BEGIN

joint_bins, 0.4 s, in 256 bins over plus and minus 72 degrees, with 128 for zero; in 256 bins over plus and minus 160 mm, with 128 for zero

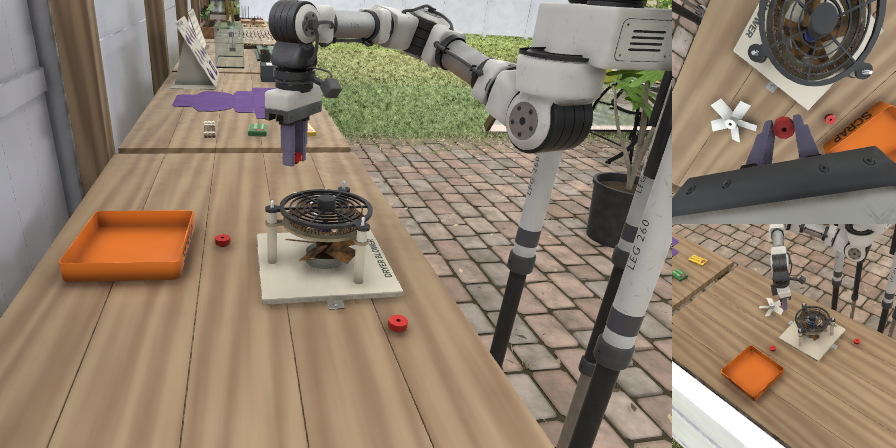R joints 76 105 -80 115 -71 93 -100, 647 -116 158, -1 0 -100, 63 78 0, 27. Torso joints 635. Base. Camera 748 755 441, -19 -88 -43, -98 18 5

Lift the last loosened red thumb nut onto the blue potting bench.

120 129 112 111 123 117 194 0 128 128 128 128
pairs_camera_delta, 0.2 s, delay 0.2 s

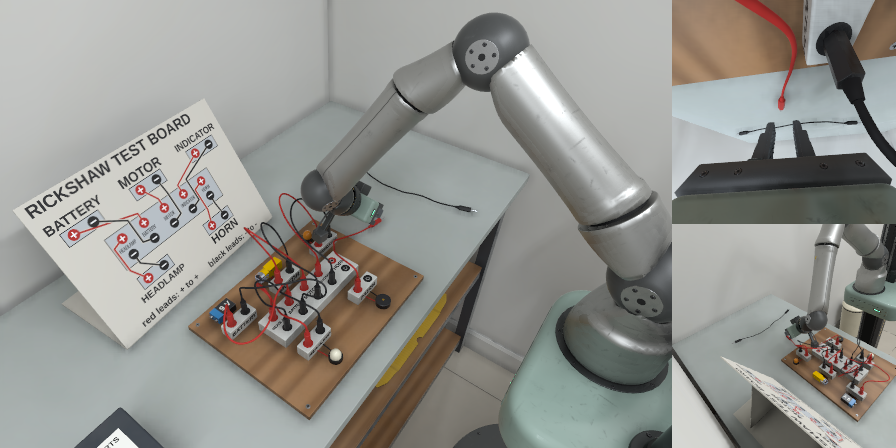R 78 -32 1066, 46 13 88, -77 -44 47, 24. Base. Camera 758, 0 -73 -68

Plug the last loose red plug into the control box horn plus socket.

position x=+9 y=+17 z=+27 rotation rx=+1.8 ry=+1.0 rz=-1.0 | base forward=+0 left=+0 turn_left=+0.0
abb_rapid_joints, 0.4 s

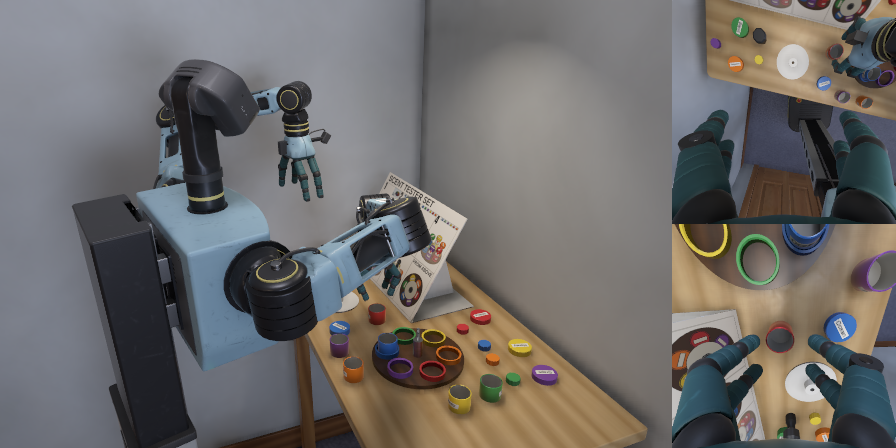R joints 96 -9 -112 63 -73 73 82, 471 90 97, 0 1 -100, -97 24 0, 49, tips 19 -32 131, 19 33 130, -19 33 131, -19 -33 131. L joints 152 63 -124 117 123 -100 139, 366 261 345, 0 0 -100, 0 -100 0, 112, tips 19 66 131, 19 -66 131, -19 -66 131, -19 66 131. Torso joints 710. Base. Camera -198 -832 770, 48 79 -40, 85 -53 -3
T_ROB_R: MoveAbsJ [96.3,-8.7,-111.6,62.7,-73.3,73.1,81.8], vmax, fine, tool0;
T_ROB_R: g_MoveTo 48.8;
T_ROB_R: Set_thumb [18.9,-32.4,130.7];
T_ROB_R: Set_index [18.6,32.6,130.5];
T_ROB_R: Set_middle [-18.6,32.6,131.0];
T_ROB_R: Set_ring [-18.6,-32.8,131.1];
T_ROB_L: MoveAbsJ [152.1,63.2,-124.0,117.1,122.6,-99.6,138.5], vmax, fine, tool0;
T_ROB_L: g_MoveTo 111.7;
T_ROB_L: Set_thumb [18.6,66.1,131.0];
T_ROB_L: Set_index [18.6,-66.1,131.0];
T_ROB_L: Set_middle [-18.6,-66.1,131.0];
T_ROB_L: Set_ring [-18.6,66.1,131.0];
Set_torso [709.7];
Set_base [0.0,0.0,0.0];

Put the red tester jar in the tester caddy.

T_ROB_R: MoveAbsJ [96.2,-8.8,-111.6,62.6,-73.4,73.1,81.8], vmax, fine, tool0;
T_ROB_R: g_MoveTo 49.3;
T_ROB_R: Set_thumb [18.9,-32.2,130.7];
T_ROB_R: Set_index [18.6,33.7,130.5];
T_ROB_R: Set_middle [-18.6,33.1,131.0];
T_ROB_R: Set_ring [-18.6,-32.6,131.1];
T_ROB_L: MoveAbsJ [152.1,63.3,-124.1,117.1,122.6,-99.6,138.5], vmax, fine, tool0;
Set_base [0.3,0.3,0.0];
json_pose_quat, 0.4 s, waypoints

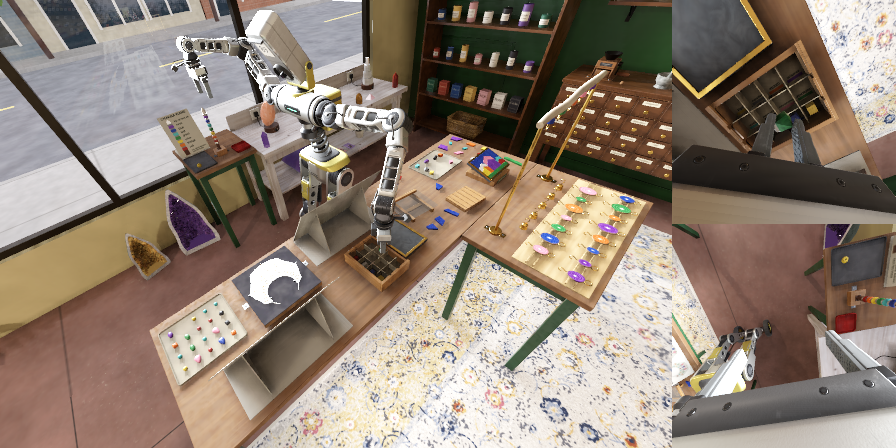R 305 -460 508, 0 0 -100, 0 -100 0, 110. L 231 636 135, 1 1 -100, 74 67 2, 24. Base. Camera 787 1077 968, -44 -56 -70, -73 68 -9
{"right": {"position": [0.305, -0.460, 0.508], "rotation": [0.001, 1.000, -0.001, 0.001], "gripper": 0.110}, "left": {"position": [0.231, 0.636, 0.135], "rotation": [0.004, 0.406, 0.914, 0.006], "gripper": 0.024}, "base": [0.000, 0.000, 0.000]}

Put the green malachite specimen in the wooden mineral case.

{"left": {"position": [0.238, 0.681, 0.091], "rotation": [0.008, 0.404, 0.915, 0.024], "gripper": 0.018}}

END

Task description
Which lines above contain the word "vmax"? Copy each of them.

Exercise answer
T_ROB_R: MoveAbsJ [96.3,-8.7,-111.6,62.7,-73.3,73.1,81.8], vmax, fine, tool0;
T_ROB_L: MoveAbsJ [152.1,63.2,-124.0,117.1,122.6,-99.6,138.5], vmax, fine, tool0;
T_ROB_R: MoveAbsJ [96.2,-8.8,-111.6,62.6,-73.4,73.1,81.8], vmax, fine, tool0;
T_ROB_L: MoveAbsJ [152.1,63.3,-124.1,117.1,122.6,-99.6,138.5], vmax, fine, tool0;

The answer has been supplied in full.